I watched her think about it. The tip of her nose was pink in the cold, and she was wearing some bright lipstick that made her look like she’d wandered in out of a fairy tale. And I didn’t want to kiss her. How did I not want to kiss her? I’d been completely ruined.
“Okay,” she said shyly. “I’ll show you my paintings.”
“Is anyone else around?” I asked as she fiddled with the keys.
“It’s only a few days till Christmas. I’m going home tomorrow, but I think that I might be the last one here.”
“Good,” I said, too eagerly. There’d be fewer witnesses, fewer occupied studios, and I wanted to dig around. If I could, I wanted to rule out Nathaniel’s students as suspects. I liked Marie-Helene. In another life, I could’ve liked her a lot, and I wanted to stop wondering how I could use her as a tool in our case.
The studios were dark, except for the pale winter afternoon streaming in through the windows, and Marie-Helene didn’t bother to flick on any lights as we went along. Not until we got to her space at the end of the row, and she hoisted herself up onto her worktable, kicking her legs.
“Hi,” she said, biting her lip.
Crap, I thought. Because of course. Of course I’d be expected to make a move here. Touch her neck. Kiss her; hell, maybe sing her an L.A.D song—do something to live up to the ridiculous texts Holmes had been sending.
They were ridiculous texts, and in more ways than one. There had to have been a way to arrange this meeting without all that over-the-top flirting. If they’d gotten friendly last night, why hadn’t Holmes gone and met Marie-Helene herself? She was the better detective. We both knew it.

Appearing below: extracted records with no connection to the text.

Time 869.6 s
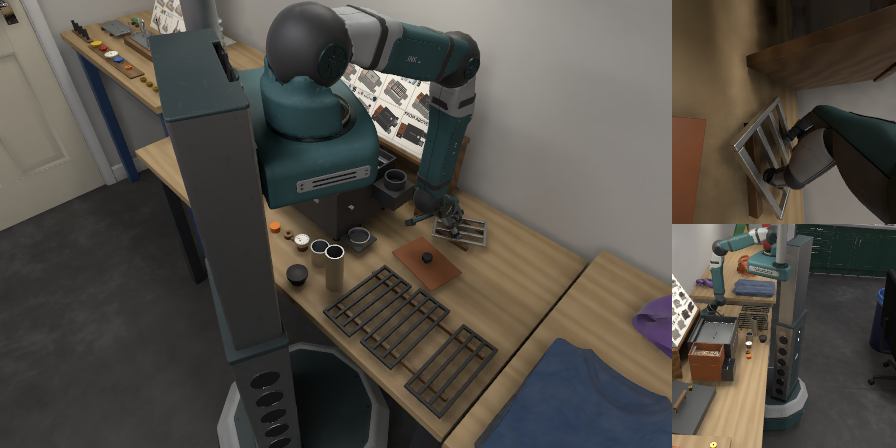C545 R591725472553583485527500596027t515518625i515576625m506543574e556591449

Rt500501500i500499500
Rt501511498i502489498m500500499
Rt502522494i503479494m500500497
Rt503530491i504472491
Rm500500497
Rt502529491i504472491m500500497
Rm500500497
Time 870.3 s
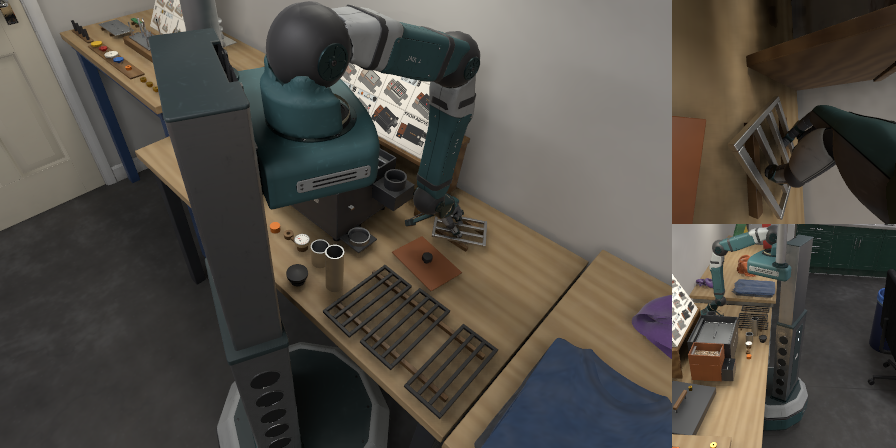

Okay, I’d been kind of petty that night before, keeping my arm around Marie-Helene, bragging to Holmes that the French girl liked me, Ha-ha, I don’t care that August is hanging around, I have someone, too, and yeah, it was kind of a dick move, but I thought she’d brushed it off, and Oh my God, I thought, she’s totally setting me up. Either she knows I’m going to totally cock this up, or—
Or she knew I was going to cock this up, and she wanted me to go after Marie-Helene and leave her, Holmes, the hell alone. I could see it now, her laughing to August about it—You know what Watson’s like, she’d say. It’s never been about me. He likes every pretty girl.
Well, there’s a pretty girl right now, I thought, that wants me, and I let Simon come crawling out of his cave. I slipped my arms around Marie-Helene’s waist and kissed her like a man coming home from war.

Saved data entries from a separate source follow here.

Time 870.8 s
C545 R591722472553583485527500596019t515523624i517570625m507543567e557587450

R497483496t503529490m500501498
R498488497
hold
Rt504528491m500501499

Here was another point under the “monster” column: it was a good kiss. She leaned into me, she put her hands in my hair, she pulled me down into her like she wanted me, like I wasn’t the terrible person Holmes thought I was, like I was somehow good enough for a girl like her.
Like Marie-Helene, I mean. Of course that was what I meant.
With a small noise, she drew me in closer, pulling out the tails of my shirt so she could touch my stomach. Her hands were warm, but they were still in her gloves. We realized it at the same time, and laughing, she pulled them off, one, two, with her teeth. Something pulled hard in my chest, something open and raw. I wanted to get my hands under her jacket. Unbutton her blouse.
A bigger part of me wanted to be back in Sciences 442, knee-to-knee with Charlotte Holmes, while she talked to me about her vulture skeletons.
“Hey,” I said to Marie-Helene, out of breath, “hey, you’re leaving tomorrow. Isn’t this a little fast?”
“I don’t think so.” She traced a finger up my arm.
“I think—I think it is for me, actually.”